Zeitung Heute : Sie blamieren unsere Arbeitsgruppe

Daniel Shechtmans damaliger Chef im Jahr 1982 Tatsächlich machte Daniel Shechtman eine bahnbrechende Entdeckung. 29 Jahre später erhielt er dafür den Nobelpreis.

Nobelpreis-Muster. Daniel Shechtman entdeckte zuerst Quasikristalle (im Bild ihre Symmetrien) in synthetischen Proben.
Nobelpreis-Muster. Daniel Shechtman entdeckte zuerst Quasikristalle (im Bild ihre Symmetrien) in synthetischen Proben.Foto: US Department of Energy

Das ist unmöglich!“, sagte er zu sich selbst. Dabei konnte er es deutlich sehen. Auf dem Bildschirm des Elektronenmikroskops leuchteten zehn helle Punkte, die zusammen einen Kreis bildeten. Wie Kirschen auf einer Schwarzwälder Torte. Vier Punkte wären in Ordnung gewesen, auch sechs. Aber zehn, das konnte nicht sein.

Daniel Shechtman war für einen Forschungsaufenthalt aus Israel an das U.S. National Bureau of Standards nach Gaithersburg (Maryland) gekommen. Er wollte besonders robuste Aluminiumlegierungen entwickeln. Wesentlich ist dabei, ob sich die Atome zu regelmäßigen Mustern anordnen. Um das zu überprüfen, beschoss Shechtman die Materialproben mit Elektronen. Je nachdem, welche Kristallformen vorliegen, zeigen sich auf dem Bildschirm verschieden viele leuchtende Punkte. Zehn Punkte, das stand fest, waren unmöglich. Eine solche Kristallform gab es nicht.
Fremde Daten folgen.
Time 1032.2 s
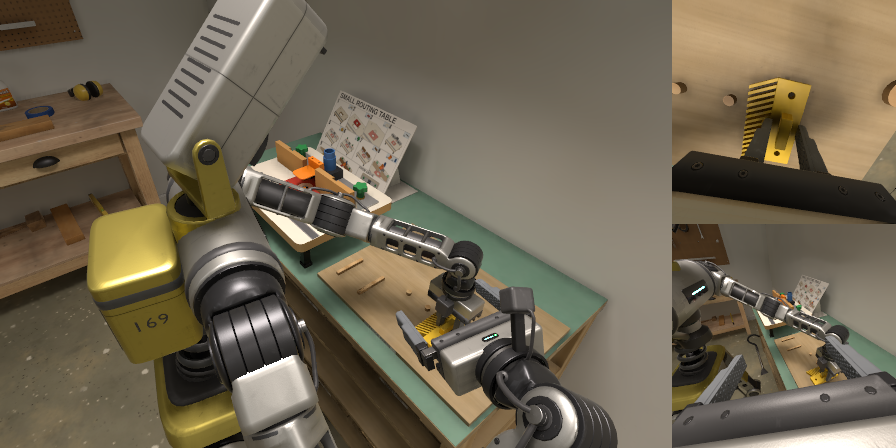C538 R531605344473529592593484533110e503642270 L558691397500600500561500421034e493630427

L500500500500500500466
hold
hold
Shechtman lief aufgeregt in den Flur. Das mussten die Kollegen sehen! Doch er traf keinen an. Shechtman nahm sein Notizbuch, in das er am Morgen auf einer neuen Seite „April 8, 82“ geschrieben und für jede Bestrahlung seine Beobachtungen eingetragen hatte. „10-fach???“ notierte er in der aktuellen Zeile.

29 Jahre später, am 10. Dezember 2011, wurde ihm der Chemienobelpreis verliehen. Für die Entdeckung von „Quasikristallen“. Sie sind eine bis dato unbekannte Mischform zwischen den regelmäßigen Atomanordnungen in reinen Kristallen und dem wirren Durcheinander wie es etwa in Glas zu finden ist.
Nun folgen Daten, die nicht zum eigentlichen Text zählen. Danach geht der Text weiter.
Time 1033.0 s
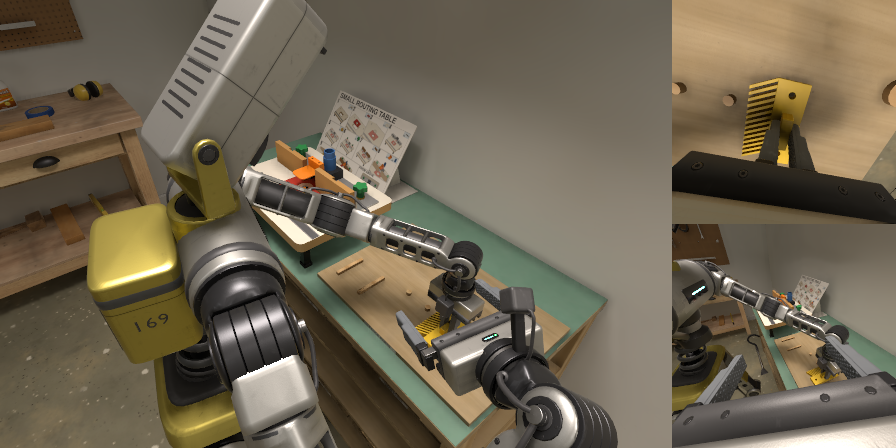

Als Shechtman anderen Forschern von seiner Analyse berichtete, wurde er bestenfalls mit einem Kopfschütteln bedacht. Er beharrte darauf, etwas Neues entdeckt zu haben, auch als ihn der Forschungsleiter aufforderte, die Gruppe zu verlassen, wie Shechtman später der Zeitung „Haaretz“ erzählte. Der Vorwurf: Er blamiere das Team.

Es dauerte zwei Jahre, bis er sich traute – gemeinsam mit einem Kollegen – die Beobachtungen in einer Fachzeitschrift zu veröffentlichen. Das erste Journal sagte postwendend ab. Das zweite nahm den Artikel, der einschlug wie eine Bombe. Kollegen bestätigten die Entdeckung. Mancher hatte bereits selbst solche Strukturen gesehen, den „unmöglichen“ Befund aber als Messfehler abgetan.

Die neue Kristallform und ihr Entdecker hatten es dennoch schwer im Kreis der etablierten Forscher. Linus Pauling zum Beispiel, der sowohl den Friedens- als auch den Chemienobelpreis erhalten hatte und der Star vieler amerikanischer Chemiker war, verhöhnte ihn. „Danny Shechtman erzählt Nonsens“, ließ er hunderte Forscher auf einem Kongress wissen. „Es gibt keine Quasikristalle, nur Quasi-Wissenschaftler“, zitiert Shechtman seinen schärfsten Kritiker.

Erst nach dessen Tod 1994 wendete sich die Stimmung. „Danny“ wurde zunehmend als der anerkannt, der er war: ein großer Entdecker und vor allem ein großer Durchhalter. Ralf Nestler

Daniel Shechtman ist Materialwissenschaftler. Der 70-Jährige forschte die längste Zeit seines Lebens am Technion in Haifa, dem Israelischen Zentrum für Technologie.